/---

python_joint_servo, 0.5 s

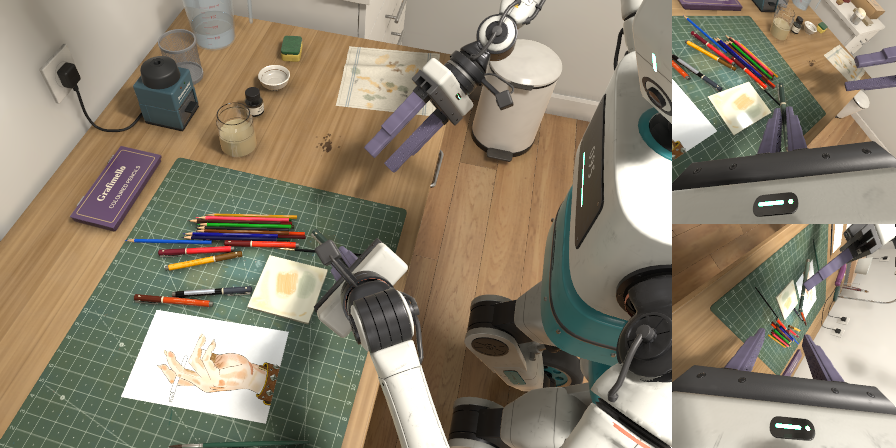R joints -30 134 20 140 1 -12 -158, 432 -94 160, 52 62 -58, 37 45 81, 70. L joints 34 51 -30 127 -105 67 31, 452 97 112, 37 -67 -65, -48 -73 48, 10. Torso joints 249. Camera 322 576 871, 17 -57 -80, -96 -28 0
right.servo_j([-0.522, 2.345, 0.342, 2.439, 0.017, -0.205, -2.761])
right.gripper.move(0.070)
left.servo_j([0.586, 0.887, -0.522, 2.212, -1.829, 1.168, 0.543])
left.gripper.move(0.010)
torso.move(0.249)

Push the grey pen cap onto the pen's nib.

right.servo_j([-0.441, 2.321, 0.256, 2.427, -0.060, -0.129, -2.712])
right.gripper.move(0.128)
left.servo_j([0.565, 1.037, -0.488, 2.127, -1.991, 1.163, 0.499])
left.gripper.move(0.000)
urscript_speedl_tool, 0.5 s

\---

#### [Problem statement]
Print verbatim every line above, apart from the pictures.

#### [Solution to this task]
python_joint_servo, 0.5 s

R joints -30 134 20 140 1 -12 -158, 432 -94 160, 52 62 -58, 37 45 81, 70. L joints 34 51 -30 127 -105 67 31, 452 97 112, 37 -67 -65, -48 -73 48, 10. Torso joints 249. Camera 322 576 871, 17 -57 -80, -96 -28 0
right.servo_j([-0.522, 2.345, 0.342, 2.439, 0.017, -0.205, -2.761])
right.gripper.move(0.070)
left.servo_j([0.586, 0.887, -0.522, 2.212, -1.829, 1.168, 0.543])
left.gripper.move(0.010)
torso.move(0.249)

Push the grey pen cap onto the pen's nib.

right.servo_j([-0.441, 2.321, 0.256, 2.427, -0.060, -0.129, -2.712])
right.gripper.move(0.128)
left.servo_j([0.565, 1.037, -0.488, 2.127, -1.991, 1.163, 0.499])
left.gripper.move(0.000)
urscript_speedl_tool, 0.5 s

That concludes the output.